This discussion has been locked.
You can no longer post new replies to this discussion. If you have a question you can start a new discussion

Sentinel 8.1 Threat Intelligence Feeds - Proxy?

Is there a way to configure Sentinel to use a proxy to download the Threat Intelligence feeds?
  • 0
    rochfordp,

    It appears that in the past few days you have not received a response to your
    posting. That concerns us, and has triggered this automated reply.

    These forums are peer-to-peer, best effort, volunteer run and that if your issue
    is urgent or not getting a response, you might try one of the following options:

    - Visit https://www.microfocus.com/support-and-services and search the knowledgebase and/or check
    all the other self support options and support programs available.
    - Open a service request: https://www.microfocus.com/support
    - You could also try posting your message again. Make sure it is posted in the
    correct newsgroup. (http://forums.microfocus.com)
    - You might consider hiring a local partner to assist you.
    https://www.partnernetprogram.com/partnerfinder/find.html

    Be sure to read the forum FAQ about what to expect in the way of responses:
    http://forums.microfocus.com/faq.php

    Sometimes this automatic posting will alert someone that can respond.

    If this is a reply to a duplicate posting or otherwise posted in error, please
    ignore and accept our apologies and rest assured we will issue a stern reprimand
    to our posting bot.

    Good luck!

    Your Micro Focus Forums Team
    http://forums.microfocus.com


  • 0 in reply to 
    Any ideas?

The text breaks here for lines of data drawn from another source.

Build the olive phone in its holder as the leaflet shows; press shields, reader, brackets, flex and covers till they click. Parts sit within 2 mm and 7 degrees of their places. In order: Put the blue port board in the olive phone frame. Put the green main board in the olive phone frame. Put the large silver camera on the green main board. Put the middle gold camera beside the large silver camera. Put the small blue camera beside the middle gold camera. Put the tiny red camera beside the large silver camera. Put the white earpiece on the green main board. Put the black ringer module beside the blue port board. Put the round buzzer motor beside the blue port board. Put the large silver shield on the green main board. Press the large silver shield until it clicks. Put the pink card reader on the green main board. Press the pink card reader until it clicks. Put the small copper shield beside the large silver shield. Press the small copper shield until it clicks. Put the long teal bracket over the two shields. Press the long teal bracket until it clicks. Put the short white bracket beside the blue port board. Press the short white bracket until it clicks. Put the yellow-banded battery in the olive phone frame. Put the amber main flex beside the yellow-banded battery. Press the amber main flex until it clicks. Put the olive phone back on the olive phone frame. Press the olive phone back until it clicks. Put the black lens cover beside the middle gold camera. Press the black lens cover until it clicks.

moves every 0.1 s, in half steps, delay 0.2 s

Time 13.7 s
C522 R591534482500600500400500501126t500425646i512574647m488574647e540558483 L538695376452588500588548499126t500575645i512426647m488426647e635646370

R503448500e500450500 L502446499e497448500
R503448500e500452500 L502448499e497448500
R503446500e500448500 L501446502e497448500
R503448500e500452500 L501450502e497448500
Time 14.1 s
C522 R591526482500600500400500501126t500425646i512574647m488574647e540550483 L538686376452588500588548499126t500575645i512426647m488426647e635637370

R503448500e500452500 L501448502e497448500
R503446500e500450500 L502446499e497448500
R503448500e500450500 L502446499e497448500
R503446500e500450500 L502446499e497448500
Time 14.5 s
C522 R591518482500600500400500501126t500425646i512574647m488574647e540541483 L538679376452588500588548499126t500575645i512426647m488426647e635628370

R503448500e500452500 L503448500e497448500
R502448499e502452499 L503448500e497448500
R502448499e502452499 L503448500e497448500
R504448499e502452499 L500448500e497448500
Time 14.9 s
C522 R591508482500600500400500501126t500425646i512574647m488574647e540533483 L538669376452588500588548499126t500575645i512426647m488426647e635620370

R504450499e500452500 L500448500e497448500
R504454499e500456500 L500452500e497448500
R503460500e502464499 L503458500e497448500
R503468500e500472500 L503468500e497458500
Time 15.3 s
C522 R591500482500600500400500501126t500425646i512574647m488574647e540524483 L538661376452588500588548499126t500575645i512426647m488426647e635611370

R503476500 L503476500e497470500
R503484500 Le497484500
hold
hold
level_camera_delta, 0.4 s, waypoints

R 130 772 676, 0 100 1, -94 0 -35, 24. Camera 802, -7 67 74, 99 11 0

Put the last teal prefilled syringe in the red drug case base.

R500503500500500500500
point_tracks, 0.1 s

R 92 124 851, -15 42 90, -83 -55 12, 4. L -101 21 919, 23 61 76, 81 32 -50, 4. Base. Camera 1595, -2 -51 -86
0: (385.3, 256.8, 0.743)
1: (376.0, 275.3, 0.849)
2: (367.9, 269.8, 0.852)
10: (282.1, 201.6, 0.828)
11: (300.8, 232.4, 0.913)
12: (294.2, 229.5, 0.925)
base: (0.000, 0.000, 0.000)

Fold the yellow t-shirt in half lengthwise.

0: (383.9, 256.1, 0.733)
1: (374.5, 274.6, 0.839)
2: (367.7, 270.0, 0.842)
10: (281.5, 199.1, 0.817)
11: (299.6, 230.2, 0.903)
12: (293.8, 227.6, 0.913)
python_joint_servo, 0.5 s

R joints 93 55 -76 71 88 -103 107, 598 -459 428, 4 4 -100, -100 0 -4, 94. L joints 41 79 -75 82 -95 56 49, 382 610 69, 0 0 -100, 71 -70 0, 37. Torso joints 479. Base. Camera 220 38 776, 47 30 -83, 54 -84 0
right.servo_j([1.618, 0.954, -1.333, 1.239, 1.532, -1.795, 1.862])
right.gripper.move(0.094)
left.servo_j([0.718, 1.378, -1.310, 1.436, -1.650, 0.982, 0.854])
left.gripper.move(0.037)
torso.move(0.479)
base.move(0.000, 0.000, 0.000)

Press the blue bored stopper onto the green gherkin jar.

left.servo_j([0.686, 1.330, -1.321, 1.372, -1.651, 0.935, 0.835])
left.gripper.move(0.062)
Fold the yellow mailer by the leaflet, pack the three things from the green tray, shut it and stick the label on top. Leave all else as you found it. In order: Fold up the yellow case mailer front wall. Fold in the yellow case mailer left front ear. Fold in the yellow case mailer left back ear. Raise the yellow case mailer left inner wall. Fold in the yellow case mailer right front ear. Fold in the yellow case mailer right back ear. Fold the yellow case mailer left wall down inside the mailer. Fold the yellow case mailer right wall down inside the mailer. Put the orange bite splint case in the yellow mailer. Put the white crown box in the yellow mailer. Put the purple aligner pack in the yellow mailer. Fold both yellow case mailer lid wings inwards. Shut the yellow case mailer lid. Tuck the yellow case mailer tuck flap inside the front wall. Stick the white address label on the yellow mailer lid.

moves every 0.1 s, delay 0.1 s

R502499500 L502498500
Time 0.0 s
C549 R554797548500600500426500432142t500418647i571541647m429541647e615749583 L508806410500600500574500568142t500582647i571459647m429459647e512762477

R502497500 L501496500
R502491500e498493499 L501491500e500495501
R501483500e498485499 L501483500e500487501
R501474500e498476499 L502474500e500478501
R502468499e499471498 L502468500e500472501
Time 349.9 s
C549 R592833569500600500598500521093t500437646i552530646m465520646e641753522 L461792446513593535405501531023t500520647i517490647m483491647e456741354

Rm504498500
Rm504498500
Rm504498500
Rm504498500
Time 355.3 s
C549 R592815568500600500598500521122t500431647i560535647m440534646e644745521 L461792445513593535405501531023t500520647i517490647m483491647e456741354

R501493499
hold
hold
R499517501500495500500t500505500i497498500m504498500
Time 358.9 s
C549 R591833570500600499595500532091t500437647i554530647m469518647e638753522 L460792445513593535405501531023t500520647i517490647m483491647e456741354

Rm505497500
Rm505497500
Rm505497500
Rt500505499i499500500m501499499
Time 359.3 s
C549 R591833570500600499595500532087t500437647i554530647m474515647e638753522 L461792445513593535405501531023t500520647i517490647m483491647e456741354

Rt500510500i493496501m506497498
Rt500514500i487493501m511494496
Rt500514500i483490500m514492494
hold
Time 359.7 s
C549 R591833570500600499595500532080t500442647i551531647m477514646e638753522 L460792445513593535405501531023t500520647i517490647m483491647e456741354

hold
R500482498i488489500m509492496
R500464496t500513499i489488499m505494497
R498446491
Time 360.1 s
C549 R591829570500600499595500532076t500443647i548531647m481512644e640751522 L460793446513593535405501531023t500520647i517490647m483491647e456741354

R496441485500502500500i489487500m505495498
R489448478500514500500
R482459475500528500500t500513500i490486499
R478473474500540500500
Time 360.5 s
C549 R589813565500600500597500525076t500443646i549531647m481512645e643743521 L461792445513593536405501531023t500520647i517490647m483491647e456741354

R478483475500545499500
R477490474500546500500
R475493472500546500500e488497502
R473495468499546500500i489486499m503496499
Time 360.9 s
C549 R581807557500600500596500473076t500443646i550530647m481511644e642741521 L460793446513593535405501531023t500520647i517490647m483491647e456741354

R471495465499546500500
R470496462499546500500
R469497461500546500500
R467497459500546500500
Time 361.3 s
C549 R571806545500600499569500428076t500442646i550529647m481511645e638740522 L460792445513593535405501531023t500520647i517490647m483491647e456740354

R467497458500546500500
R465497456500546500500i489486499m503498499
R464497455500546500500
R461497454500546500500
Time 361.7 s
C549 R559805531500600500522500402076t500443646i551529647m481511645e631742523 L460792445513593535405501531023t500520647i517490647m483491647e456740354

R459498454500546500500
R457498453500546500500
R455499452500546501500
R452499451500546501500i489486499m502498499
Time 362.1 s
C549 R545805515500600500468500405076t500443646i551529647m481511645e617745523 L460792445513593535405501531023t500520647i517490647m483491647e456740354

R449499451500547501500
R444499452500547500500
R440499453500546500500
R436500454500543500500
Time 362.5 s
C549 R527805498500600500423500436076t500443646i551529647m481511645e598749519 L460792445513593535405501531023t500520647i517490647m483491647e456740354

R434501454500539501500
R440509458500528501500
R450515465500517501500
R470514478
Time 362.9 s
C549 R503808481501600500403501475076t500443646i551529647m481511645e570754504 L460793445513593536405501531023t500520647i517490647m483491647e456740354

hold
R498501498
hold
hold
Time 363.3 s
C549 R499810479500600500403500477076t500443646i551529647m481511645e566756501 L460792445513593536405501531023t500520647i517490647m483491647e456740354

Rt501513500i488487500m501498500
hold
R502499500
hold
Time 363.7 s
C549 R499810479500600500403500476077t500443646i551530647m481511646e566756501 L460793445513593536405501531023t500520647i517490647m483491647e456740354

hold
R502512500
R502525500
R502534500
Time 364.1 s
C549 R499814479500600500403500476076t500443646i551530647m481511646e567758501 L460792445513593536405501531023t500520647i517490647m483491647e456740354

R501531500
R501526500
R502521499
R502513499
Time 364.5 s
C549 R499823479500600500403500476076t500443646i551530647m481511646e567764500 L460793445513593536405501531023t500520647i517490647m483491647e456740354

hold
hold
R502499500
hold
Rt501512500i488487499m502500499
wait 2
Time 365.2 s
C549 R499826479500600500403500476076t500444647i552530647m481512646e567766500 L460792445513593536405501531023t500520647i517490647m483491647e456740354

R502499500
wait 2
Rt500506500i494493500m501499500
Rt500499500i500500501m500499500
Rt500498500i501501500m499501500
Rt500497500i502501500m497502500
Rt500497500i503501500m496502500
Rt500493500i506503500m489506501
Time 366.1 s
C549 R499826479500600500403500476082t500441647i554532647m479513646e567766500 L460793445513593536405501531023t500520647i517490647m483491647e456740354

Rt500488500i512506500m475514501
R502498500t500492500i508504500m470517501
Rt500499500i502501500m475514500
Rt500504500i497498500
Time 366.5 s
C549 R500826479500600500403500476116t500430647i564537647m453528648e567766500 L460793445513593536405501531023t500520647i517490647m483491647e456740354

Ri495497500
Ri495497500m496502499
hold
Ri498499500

Scripting this with wget or curl doesnt work as the versions on the Sentinel system don't have the correct TLS support.
  • 0 in reply to 
    To download url based threat intelligence data sources using a proxy, please follow the below steps,

    1. First, configure your proxy server
    2. If you are accessing proxy over https, add below settings in /etc/opt/novell/sentinel/config/configuration.properties
    https.proxyHost=<proxy host/ip>
    https.proxyPort=<proxy port>
    3. If proxy is over http, add below settings in /etc/opt/novell/sentinel/config/configuration.properties
    http.proxyHost=<proxy host/ip>
    http.proxyPort=<proxy port>
    4. In configuration.properties file, set the value of http.nonProxyHosts to pipe separated host addresses for which you don’t want the connection to go through a proxy. This means that sentinel makes direct connection to these configured hosts rather using proxy.
    By default this should contain loopback, local sentinel ip, host info of any distributed targets configured, host info of slink server, host info of scm server as these should not go through a proxy. Host details can contain wildcard characters(*.acme.com) and multiple
    host info should get separated by ‘|’
    http.nonProxyHosts=127.0.0.1|<sentinelip>|<disttargetipip>|<slink server>|<scm server|<advisorserver>
    5. Restart sentinel
  • 0 in reply to 
    Many thanks for this, I'll give it a go.
  • 0 in reply to 

    What about a proxy authentication (user/password)?

     

  • 0   in reply to 

    I see in an earlier post that adding the proxy server was shown to be done in the /etc/opt/novell/sentinel/config/configuration.properties file.  I don't see in our documentation or in the advanced configuration settings where the proxy server can be added. Perhaps this was available in older versions of Sentinel but I don't see it available for Sentinel 8.5. I think this type of configuration would be added at the OS level.   Either way it is not something that Sentinel Engineering has tested in regards to the threat intelligence feed so it is not something we could support.  Unless we officially certify updating threat intelligence via a proxy we cannot support it.  I am not saying it will not work, just saying it is not officially supported. We do support the feed via the url or file download.